Мартынъ хмуро покачалъ головой.
«А если ты просто хочешь посѣтить страну твоихъ отцовъ — хотя твой отецъ былъ швейцарецъ, неправда-ли? — но если ты такъ хочешь ее посѣтить, не проще ли взять визу и переѣхать границу въ поѣздѣ? Не хочешь? Ты полагаешь, можетъ быть, что швейцарцу послѣ того убійства въ женевскомъ кафе не дадутъ визы? Изволь, — я достану тебѣ британскій паспортъ».
«Ты все не то говоришь, — сказалъ Мартынъ. — Я думалъ, ты все сразу поймешь».
Дарвинъ закинулъ руки за голову. Онъ все не могъ рѣшить, морочитъ ли его Мартынъ или нѣтъ, — и, если не морочитъ, то какія именно соображенія толкаютъ его на это вздорное предпріятіе. Онъ попыхтѣлъ трубкой и сказалъ:
«Если, наконецъ, тебѣ нравится одинъ только голый рискъ, то незачѣмъ ѣздить такъ далеко. Давай, сейчасъ придумаемъ что-нибудь необыкновенное, что можно сейчасъ же исполнить, не выходя изъ комнаты. А потомъ поужинаемъ и поѣдемъ въ мюзикъ-холль».
Мартынъ молчалъ, и лицо его было грустно. «Что за ерунда, — подумалъ Дарвинъ. — Тутъ есть что-то странное. Спокойно сидѣлъ въ Кембриджѣ, пока была у нихъ гражданская война, а теперь хочетъ получить пулю въ лобъ за шпіонажъ. Морочитъ ли онъ меня или нѣтъ? Какіе дурацкіе разговоры...»
Мартынъ вдругъ вздрогнулъ, взглянулъ на часы и всталъ.

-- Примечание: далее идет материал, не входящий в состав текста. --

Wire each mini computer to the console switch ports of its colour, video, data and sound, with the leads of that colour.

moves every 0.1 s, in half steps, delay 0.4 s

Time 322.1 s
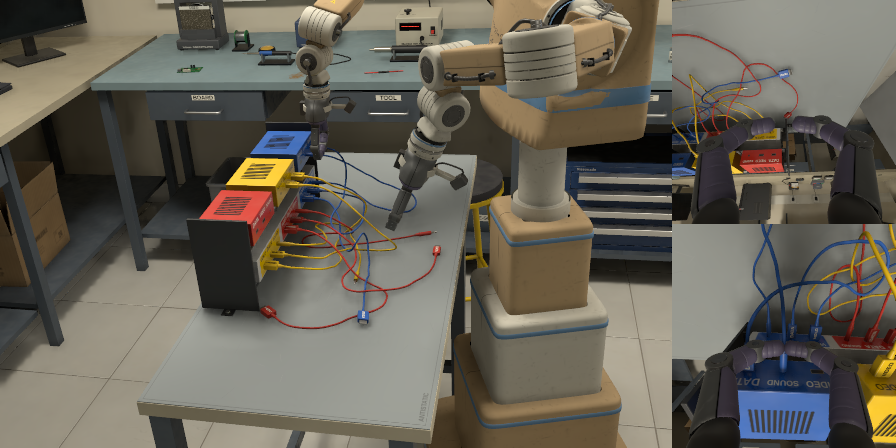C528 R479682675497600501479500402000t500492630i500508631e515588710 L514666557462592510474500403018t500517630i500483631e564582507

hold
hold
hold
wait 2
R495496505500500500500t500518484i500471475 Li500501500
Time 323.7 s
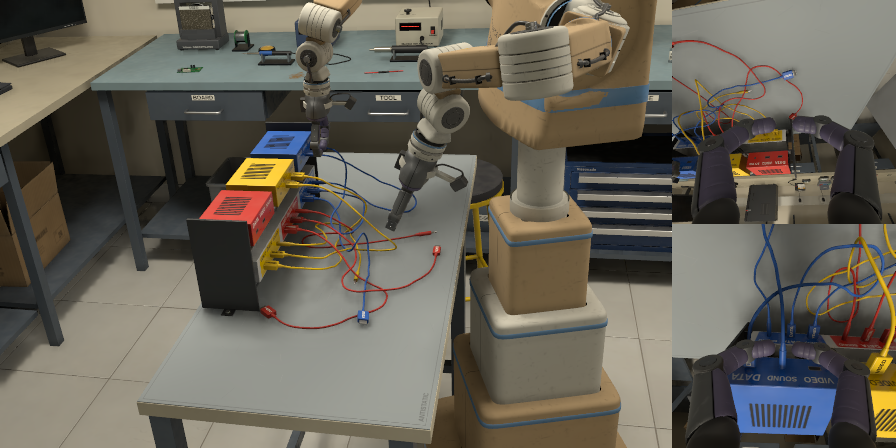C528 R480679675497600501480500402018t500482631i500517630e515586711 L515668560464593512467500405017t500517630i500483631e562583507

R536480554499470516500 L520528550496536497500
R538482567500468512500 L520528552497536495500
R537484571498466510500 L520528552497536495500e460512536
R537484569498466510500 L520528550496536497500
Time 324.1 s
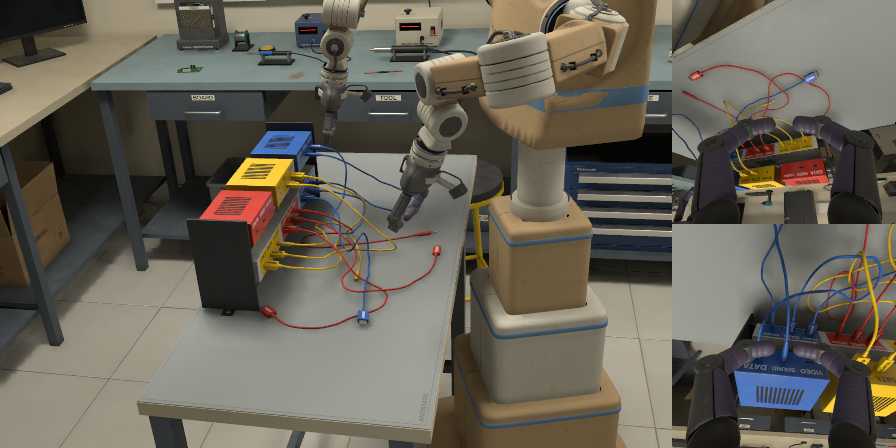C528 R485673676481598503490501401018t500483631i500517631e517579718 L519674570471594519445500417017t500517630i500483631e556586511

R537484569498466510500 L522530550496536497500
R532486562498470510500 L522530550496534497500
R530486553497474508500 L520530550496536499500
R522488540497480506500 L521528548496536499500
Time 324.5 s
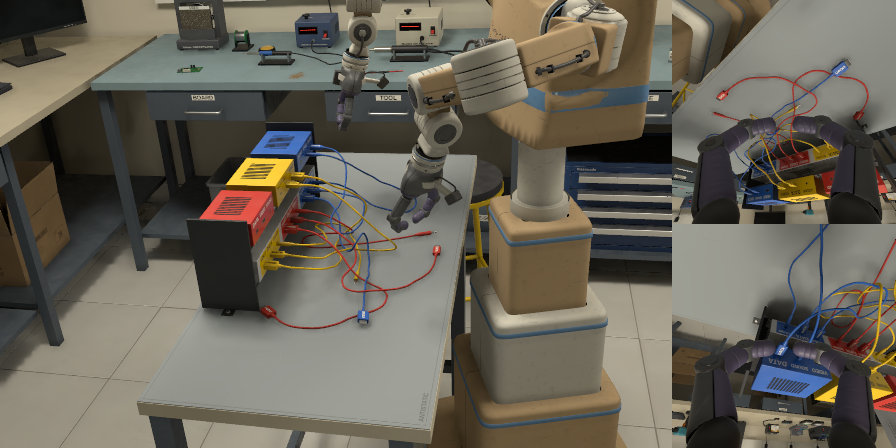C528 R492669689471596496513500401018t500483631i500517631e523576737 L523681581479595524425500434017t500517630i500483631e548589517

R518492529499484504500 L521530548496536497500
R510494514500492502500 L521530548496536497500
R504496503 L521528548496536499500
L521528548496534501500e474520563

«Послушай, будетъ тебѣ валять дурака, — сказалъ Дарвинъ, сильно дымя трубкой. — Это, наконецъ, просто невѣжливо съ твоей стороны. Я тебя не видѣлъ два года. Или разскажи мнѣ все толкомъ, или же признайся, что шутилъ, — и будемъ говорить о другомъ».
«Я тебѣ все сказалъ, — отвѣтилъ Мартынъ. — Все. И мнѣ теперь пора».
Онъ неспѣша надѣлъ макинтошъ, поднялъ шляпу, упавшую на полъ. Дарвинъ, спокойно лежавшій на диванѣ, зѣвнулъ и отвернулся къ стѣнѣ. «Прощай», — сказалъ Мартынъ, но Дарвинъ промолчалъ. «Прощай», — повторилъ Мартынъ. «Глупости, онъ не уйдетъ», — подумалъ Дарвинъ и зѣвнулъ опять, плотно прикрывъ глаза. «Не уйдетъ», — снова подумалъ онъ и сонно подобралъ одну ногу. Нѣкоторое время длилось забавное молчаніе. Погодя, Дарвинъ тихо засмѣялся и повернулъ голову. Но въ комнатѣ никого не было. Казалось даже непонятнымъ, какъ это Мартыну удалось такъ тихо выйти. У Дарвина мелькнула мысль, не спрятался ли Мартынъ. Онъ полежалъ еще нѣсколько минутъ, потомъ, осторожно оглядывая уже полутемную комнату, спустилъ ноги и выпрямился. «Ну, довольно, выходи», — сказалъ онъ, услышавъ легкій шорохъ между шкапомъ и дверью, гдѣ была ниша для чемодановъ. Никто не вышелъ. Дарвинъ подошелъ и глянулъ въ уголъ. Никого. Только большой кусокъ оберточной бумаги, оставшійся отъ вчерашней покупки. Онъ включилъ свѣтъ, задумался, потомъ открылъ дверь въ коридоръ. Въ коридорѣ было тихо, свѣтло и пусто. «Ну его къ чорту», — сказалъ онъ и опять задумался, но вдругъ встряхнулся и дѣловито началъ переодѣваться къ ужину.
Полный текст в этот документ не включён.